Nevertheless, it is worth noting that most of the present research on nutrient delivery systems is primarily focused on the food processing and safety-related applications, such as prolonging shelf life, improving solubility, enhancing anti-microbial activity, food packaging, etc. Negligible literatures are currently available for their health-related applications, especially the in vivo biological efficacy to treat chronic diseases. While such potential applications may have been proposed or predicted through evaluation of physicochemical properties or in vitro models, the in vivo evaluations using animal studies and human clinical trials are seriously needed before any conclusions can be drawn for their effectiveness. Unfortunately, these studies are significantly lacking. How the delivery systems would affect the intestinal absorption of encapsulated nutrients and how these nutrients carried by "nano-vehicles" would alter the disease biomarkers and signaling pathways are still unknown. Although a few studies published in recent years have begun to report the biological activities of encapsulated nutrients against cancers [18] or inflammation-based [19] chronic diseases, those systems do not completely comply with food-grade production requirements, e.g. organic solvents or synthetic polymers are involved in the fabrication process.
It is a long journey to develop effective and safe strategies for prevention and treatment of chronic diseases.
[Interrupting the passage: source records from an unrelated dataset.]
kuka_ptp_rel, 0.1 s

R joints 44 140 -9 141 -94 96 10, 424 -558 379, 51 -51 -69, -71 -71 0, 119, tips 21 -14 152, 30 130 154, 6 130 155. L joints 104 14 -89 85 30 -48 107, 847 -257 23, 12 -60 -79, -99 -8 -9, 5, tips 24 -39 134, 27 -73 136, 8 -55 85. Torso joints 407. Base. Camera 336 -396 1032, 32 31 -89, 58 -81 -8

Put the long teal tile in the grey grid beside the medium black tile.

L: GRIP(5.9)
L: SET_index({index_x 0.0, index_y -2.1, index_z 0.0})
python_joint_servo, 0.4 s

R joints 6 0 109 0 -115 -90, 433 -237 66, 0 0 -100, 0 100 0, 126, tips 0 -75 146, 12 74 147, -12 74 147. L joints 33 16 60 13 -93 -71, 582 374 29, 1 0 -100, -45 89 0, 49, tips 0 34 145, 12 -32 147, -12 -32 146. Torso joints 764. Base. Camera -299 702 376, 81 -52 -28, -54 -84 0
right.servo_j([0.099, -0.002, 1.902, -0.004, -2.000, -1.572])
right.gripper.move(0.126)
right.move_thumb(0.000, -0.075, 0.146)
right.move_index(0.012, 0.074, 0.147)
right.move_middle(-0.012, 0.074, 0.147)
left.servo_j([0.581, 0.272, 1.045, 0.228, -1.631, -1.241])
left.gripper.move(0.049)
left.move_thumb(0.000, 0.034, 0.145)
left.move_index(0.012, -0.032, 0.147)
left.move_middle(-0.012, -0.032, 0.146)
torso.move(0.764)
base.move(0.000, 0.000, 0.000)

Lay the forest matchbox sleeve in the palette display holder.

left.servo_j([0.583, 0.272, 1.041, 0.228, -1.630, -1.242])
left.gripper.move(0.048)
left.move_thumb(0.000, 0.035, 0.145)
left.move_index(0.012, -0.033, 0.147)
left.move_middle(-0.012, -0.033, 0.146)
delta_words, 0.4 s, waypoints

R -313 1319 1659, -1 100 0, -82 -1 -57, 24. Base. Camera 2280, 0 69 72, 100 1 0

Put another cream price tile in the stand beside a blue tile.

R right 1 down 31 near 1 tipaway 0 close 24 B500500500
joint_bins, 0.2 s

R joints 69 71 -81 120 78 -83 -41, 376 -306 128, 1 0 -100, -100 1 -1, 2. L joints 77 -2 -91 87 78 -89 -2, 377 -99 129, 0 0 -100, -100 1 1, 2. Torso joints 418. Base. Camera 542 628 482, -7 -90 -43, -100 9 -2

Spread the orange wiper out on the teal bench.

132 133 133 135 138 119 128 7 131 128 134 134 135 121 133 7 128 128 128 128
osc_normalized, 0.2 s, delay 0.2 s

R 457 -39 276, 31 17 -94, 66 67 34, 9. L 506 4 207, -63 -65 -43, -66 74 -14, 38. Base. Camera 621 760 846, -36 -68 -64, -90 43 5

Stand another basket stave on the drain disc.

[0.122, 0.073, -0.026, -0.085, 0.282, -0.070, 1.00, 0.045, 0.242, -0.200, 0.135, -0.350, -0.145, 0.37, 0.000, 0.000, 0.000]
Nutrient delivery systems made from natural biopolymer-based vehicles represent a novel and promising approach in the future. New structural designs of nutrient delivery systems are needed to address the complexity of chronic diseases. Examples include colon-specific delivery of antioxidant for inflammatory bowel disease and ocular-specific delivery of carotenoids for eye health. The in vivo evaluations of biological fate of food-grade nutrient delivery systems after oral consumption and their efficacy in appropriate chronic disease animal models should be emphasized and will be one of future research directions.